Battery energy storage system (BESS) is widely applied in hybrid-electric and all-electric power and propulsion solutions to reduce fuel consumption and emissions in ships. To achieve optimal performance, it is necessary to estimate and monitor the conditions of the BESS, such as state-of-charge (SOC) and state-of-health (SOH). Moreover, to ensure a safe operation, the failure of batteries should be predicted, and the faults in a BESS should be detected and handled.
This thesis focuses on a model-based and data-driven-based method for both condition monitoring and fault detection. Due to the lack of available datasets in the marine industry, two public Li-ion battery datasets from the electric vehicle industry are adopted. It should be noted that the obtained results would be equally applicable in the marine industry. The short-term drive cycle performance dataset is used for: a) SOC estimation with extended Kalman filter (EKF) and recurrent neural networks (RNN) with long short-term memory (LSTM), b) power limit estimation with hybrid power pulse characterization (HPPC), and c) voltage sensor fault detection. The long-term degradation dataset is used for a) SOH estimation and b) remaining useful life (RUL) prediction.

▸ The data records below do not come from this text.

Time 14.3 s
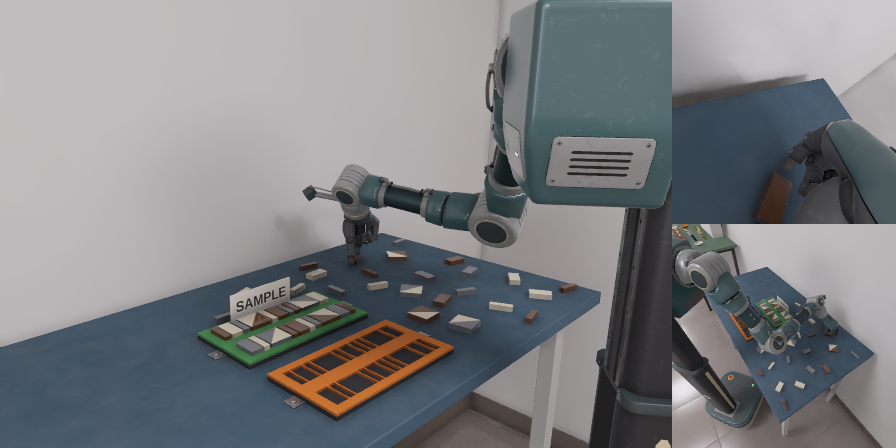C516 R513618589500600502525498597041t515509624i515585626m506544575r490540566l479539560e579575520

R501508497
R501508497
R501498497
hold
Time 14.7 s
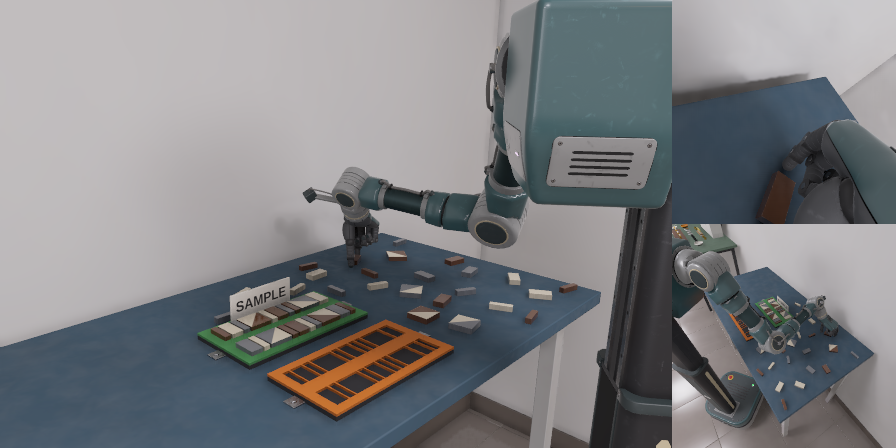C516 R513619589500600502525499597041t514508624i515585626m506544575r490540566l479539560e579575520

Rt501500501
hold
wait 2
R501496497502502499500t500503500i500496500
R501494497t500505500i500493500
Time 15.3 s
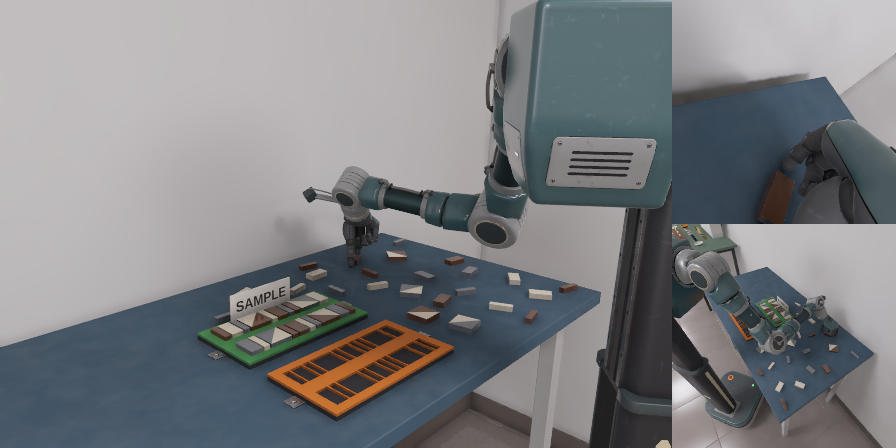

For SOC estimation, the EKF achieved a mean absolute error (MAE) of 0.32%, while the LSTM-RNN, which used current and voltage as input features, had an MAE of 0.84%. For power limit estimation, the HPPC method showcased how power limit can be determined based on SOC and terminal voltage. For SOH estimation and RUL prediction, the LSTM-RNN, which used cycle number and features of the incremental capacity (IC) analysis as input features, achieved an MAE of 0.62% in SOH estimation and 64.7 cycles in RUL estimation. For fault detection, the generalized likelihood ratio (GLR) algorithm provides a systematic approach for residual analysis. Test results showed that the GLR decision function is capable of detecting voltage sensor faults with a short time delay of 0.3s.